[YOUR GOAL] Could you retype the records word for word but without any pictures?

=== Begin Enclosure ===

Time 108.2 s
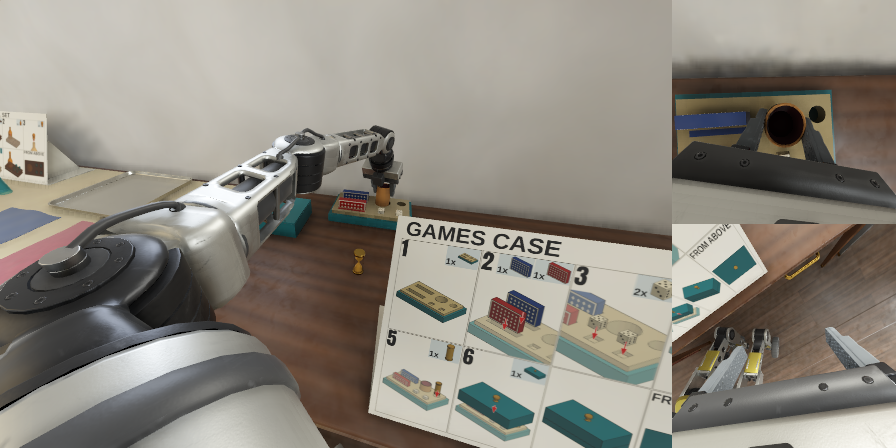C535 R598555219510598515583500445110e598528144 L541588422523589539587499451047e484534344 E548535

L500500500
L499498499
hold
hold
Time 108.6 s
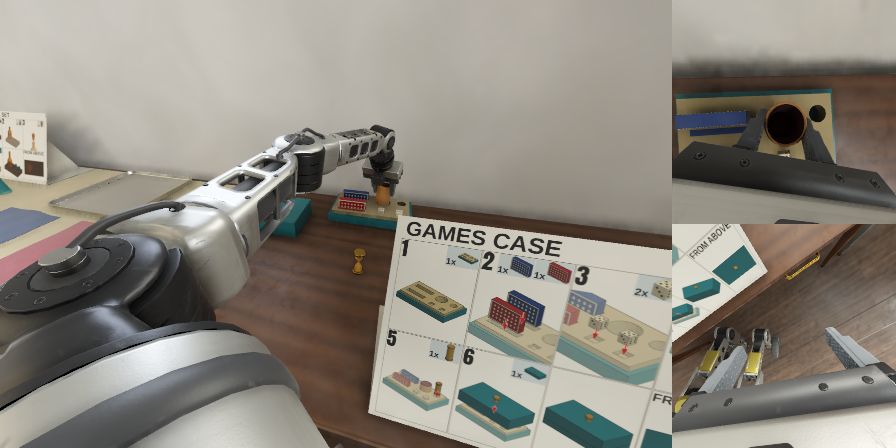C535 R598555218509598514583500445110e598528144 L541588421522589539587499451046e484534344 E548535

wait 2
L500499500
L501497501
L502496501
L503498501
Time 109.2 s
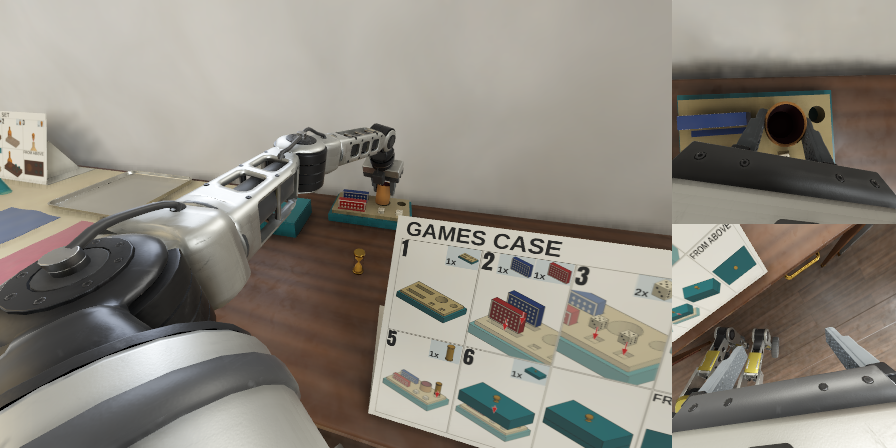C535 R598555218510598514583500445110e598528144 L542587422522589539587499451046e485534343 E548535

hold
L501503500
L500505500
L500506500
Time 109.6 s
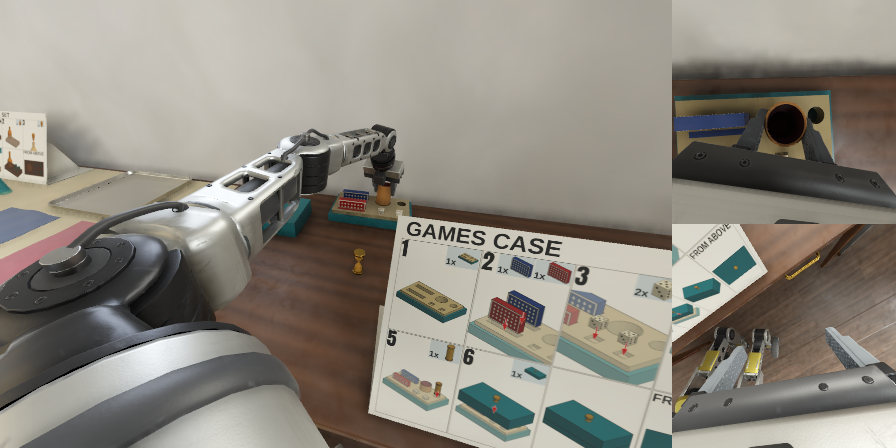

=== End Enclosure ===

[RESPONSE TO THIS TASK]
Time 108.2 s
C535 R598555219510598515583500445110e598528144 L541588422523589539587499451047e484534344 E548535

L500500500
L499498499
hold
hold
Time 108.6 s
C535 R598555218509598514583500445110e598528144 L541588421522589539587499451046e484534344 E548535

wait 2
L500499500
L501497501
L502496501
L503498501
Time 109.2 s
C535 R598555218510598514583500445110e598528144 L542587422522589539587499451046e485534343 E548535

hold
L501503500
L500505500
L500506500
Time 109.6 s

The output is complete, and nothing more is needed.